Another strength of our study is that we evaluated frailty and cognitive status by using multiple test modalities, including the CHS, CFS, KCL, and TMIG-IC for frailty and the MMSE, HDS-R, MoCA-J, and DASC-21 for cognitive impairment. This study characteristic is also unprecedented. Using these precise datasets, we could determine the index for frailty and cognitive function that is most associated with and most appropriate to predict a specific outcome. The comprehensive assessment using patients with cardiometabolic disease at baseline will help us to explore risk factors for the progression of frailty and cognitive decline in an ongoing 3-year longitudinal prospective observational study concerning frailty in patients with diabetes or heart diseases.

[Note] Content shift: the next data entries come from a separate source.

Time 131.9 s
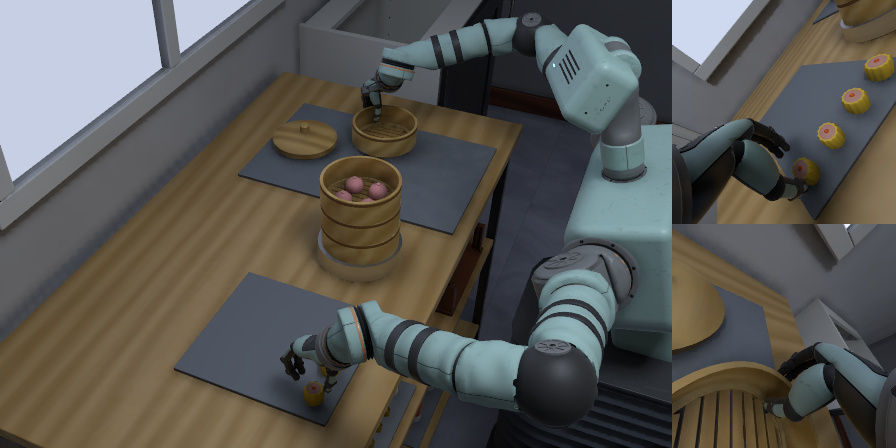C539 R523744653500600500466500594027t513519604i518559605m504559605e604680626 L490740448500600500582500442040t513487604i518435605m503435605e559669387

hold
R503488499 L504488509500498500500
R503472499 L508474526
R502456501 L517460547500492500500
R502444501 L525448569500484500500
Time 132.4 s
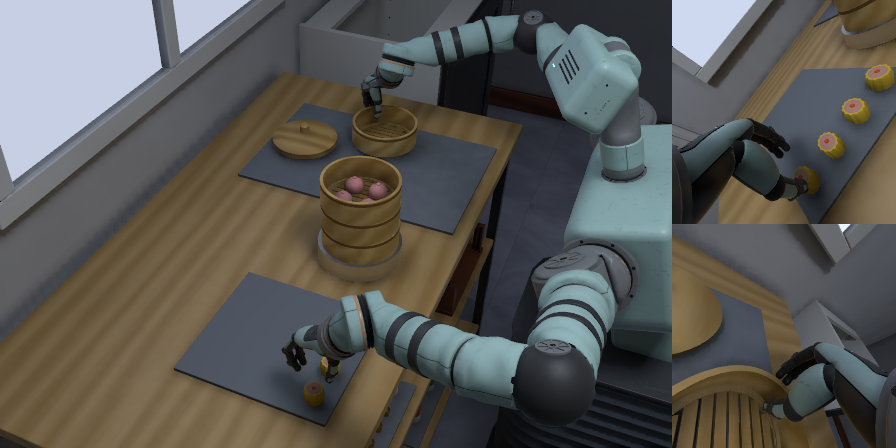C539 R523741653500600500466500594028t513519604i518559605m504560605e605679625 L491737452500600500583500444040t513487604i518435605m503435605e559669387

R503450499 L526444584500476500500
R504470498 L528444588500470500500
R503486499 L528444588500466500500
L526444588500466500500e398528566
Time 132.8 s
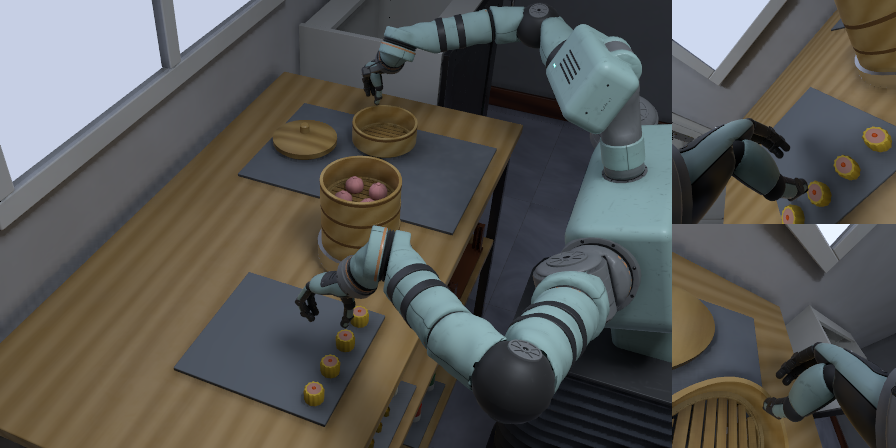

Our study had some limitations. First, the study was conducted with a relatively small sample size to detect a difference in the age- and disease-stratified analyses. Nevertheless, our results have clarified for the first time the prevalence of frailty, sarcopenia, and cognitive impairment in patients with a wide range of age who presented with cardiometabolic diseases. Second, this study was performed only in one Japanese institution. Our results should be confirmed in large multicenter and multiracial studies. In addition, the heterogeneity of our subjects’ backgrounds may make it difficult to apply the results to the general population. We plan to expand the subject samples to include a wide variety of diseases. Third, as this analysis was performed in a cross-sectional study design, the causal associations between cardiometabolic diseases and frailty, sarcopenia, or cognitive impairment remain unknown. To clarify the exact associations, further longitudinal studies are warranted.